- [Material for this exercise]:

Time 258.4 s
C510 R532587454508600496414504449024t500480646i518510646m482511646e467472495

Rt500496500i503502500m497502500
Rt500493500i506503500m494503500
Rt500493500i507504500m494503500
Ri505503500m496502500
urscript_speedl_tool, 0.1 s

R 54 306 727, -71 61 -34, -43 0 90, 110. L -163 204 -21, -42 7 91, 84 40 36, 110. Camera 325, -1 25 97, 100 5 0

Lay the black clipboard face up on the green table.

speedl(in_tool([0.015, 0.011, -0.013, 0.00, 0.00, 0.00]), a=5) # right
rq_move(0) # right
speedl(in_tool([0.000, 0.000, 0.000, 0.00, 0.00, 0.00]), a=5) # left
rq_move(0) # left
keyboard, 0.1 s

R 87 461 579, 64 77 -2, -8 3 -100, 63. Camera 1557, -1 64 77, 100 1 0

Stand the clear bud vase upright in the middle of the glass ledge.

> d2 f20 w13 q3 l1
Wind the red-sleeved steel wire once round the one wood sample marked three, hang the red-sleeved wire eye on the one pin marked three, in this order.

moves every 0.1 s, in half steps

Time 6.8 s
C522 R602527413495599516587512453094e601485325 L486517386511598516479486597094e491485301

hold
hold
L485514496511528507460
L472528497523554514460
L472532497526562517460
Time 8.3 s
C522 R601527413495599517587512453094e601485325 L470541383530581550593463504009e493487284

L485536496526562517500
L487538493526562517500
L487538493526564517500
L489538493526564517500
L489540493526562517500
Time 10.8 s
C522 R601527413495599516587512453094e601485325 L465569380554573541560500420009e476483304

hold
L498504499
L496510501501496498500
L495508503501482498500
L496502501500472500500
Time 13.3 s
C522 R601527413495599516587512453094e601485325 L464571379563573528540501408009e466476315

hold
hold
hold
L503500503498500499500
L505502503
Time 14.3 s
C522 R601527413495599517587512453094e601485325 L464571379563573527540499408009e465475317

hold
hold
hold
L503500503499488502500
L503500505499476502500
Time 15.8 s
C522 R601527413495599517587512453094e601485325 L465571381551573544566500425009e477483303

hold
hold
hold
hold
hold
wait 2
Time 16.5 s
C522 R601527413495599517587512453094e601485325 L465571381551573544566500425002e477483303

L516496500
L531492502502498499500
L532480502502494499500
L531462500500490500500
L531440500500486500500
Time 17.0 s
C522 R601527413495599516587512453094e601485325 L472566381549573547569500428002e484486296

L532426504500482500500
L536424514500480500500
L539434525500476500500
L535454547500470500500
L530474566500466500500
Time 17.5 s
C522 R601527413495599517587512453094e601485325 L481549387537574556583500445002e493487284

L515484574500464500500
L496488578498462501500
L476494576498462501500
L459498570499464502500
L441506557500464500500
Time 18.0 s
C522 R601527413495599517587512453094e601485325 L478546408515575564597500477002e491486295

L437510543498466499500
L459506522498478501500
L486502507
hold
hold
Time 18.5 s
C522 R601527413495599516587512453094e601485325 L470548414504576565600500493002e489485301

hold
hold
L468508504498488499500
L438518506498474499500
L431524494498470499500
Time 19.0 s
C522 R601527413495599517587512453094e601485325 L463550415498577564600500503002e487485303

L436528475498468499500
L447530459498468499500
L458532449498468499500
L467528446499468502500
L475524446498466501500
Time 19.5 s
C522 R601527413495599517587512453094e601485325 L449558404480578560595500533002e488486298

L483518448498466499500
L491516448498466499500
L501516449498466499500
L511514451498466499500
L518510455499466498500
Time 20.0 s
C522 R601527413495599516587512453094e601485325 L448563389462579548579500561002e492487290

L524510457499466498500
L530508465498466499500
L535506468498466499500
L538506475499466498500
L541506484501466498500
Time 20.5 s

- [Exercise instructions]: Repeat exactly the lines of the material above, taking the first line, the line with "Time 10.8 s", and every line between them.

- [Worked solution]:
Time 258.4 s
C510 R532587454508600496414504449024t500480646i518510646m482511646e467472495

Rt500496500i503502500m497502500
Rt500493500i506503500m494503500
Rt500493500i507504500m494503500
Ri505503500m496502500
urscript_speedl_tool, 0.1 s

R 54 306 727, -71 61 -34, -43 0 90, 110. L -163 204 -21, -42 7 91, 84 40 36, 110. Camera 325, -1 25 97, 100 5 0

Lay the black clipboard face up on the green table.

speedl(in_tool([0.015, 0.011, -0.013, 0.00, 0.00, 0.00]), a=5) # right
rq_move(0) # right
speedl(in_tool([0.000, 0.000, 0.000, 0.00, 0.00, 0.00]), a=5) # left
rq_move(0) # left
keyboard, 0.1 s

R 87 461 579, 64 77 -2, -8 3 -100, 63. Camera 1557, -1 64 77, 100 1 0

Stand the clear bud vase upright in the middle of the glass ledge.

> d2 f20 w13 q3 l1
Wind the red-sleeved steel wire once round the one wood sample marked three, hang the red-sleeved wire eye on the one pin marked three, in this order.

moves every 0.1 s, in half steps

Time 6.8 s
C522 R602527413495599516587512453094e601485325 L486517386511598516479486597094e491485301

hold
hold
L485514496511528507460
L472528497523554514460
L472532497526562517460
Time 8.3 s
C522 R601527413495599517587512453094e601485325 L470541383530581550593463504009e493487284

L485536496526562517500
L487538493526562517500
L487538493526564517500
L489538493526564517500
L489540493526562517500
Time 10.8 s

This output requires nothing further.